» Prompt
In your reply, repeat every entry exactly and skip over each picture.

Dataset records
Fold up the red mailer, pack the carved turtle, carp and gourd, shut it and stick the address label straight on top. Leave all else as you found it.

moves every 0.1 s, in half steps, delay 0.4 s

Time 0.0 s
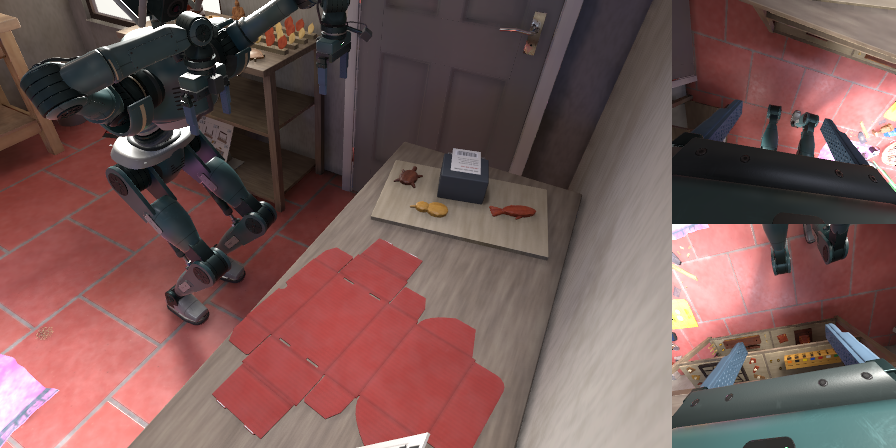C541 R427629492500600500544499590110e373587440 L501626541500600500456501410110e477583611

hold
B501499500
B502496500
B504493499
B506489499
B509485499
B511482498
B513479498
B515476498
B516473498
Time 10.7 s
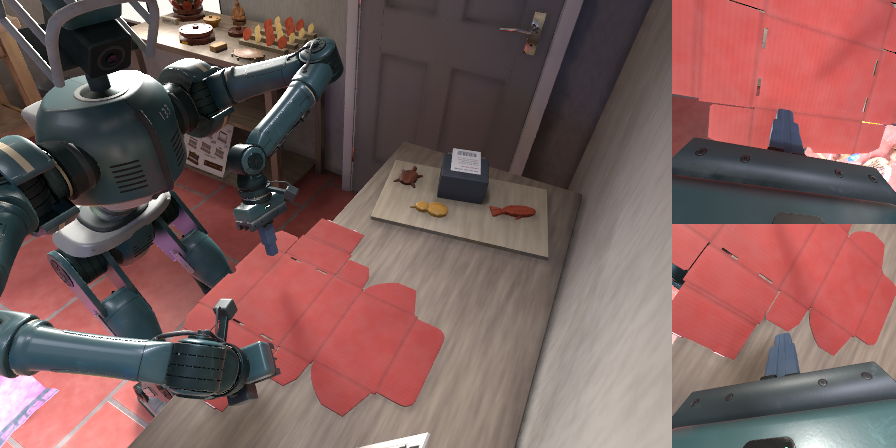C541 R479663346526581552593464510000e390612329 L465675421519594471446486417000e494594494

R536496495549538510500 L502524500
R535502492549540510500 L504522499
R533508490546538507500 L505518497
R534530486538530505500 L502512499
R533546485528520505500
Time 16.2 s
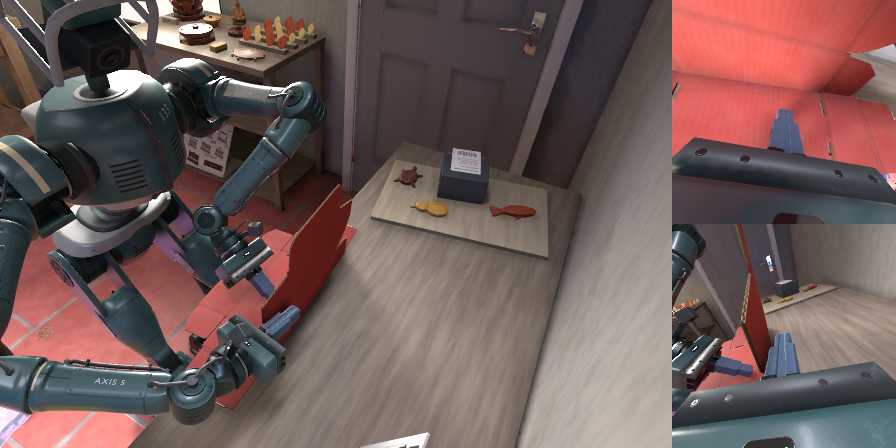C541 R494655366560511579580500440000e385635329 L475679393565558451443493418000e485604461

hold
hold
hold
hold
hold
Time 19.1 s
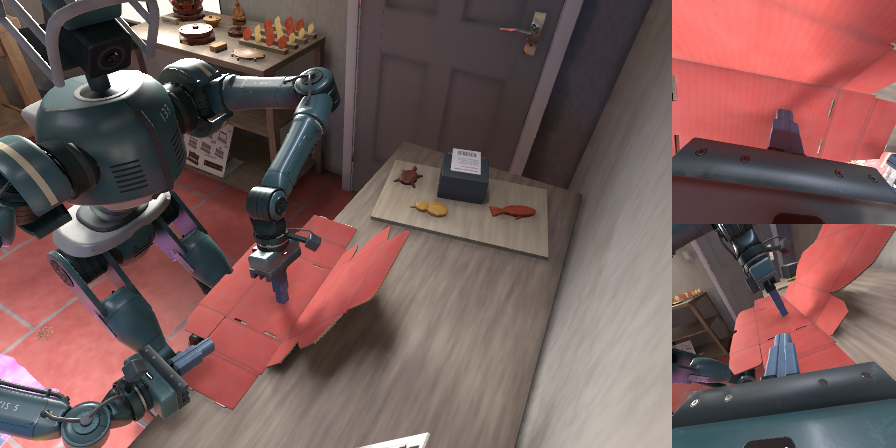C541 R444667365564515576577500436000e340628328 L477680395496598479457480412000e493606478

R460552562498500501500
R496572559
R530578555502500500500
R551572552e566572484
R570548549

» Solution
Fold up the red mailer, pack the carved turtle, carp and gourd, shut it and stick the address label straight on top. Leave all else as you found it.

moves every 0.1 s, in half steps, delay 0.4 s

Time 0.0 s
C541 R427629492500600500544499590110e373587440 L501626541500600500456501410110e477583611

hold
B501499500
B502496500
B504493499
B506489499
B509485499
B511482498
B513479498
B515476498
B516473498
Time 10.7 s
C541 R479663346526581552593464510000e390612329 L465675421519594471446486417000e494594494

R536496495549538510500 L502524500
R535502492549540510500 L504522499
R533508490546538507500 L505518497
R534530486538530505500 L502512499
R533546485528520505500
Time 16.2 s
C541 R494655366560511579580500440000e385635329 L475679393565558451443493418000e485604461

hold
hold
hold
hold
hold
Time 19.1 s
C541 R444667365564515576577500436000e340628328 L477680395496598479457480412000e493606478

R460552562498500501500
R496572559
R530578555502500500500
R551572552e566572484
R570548549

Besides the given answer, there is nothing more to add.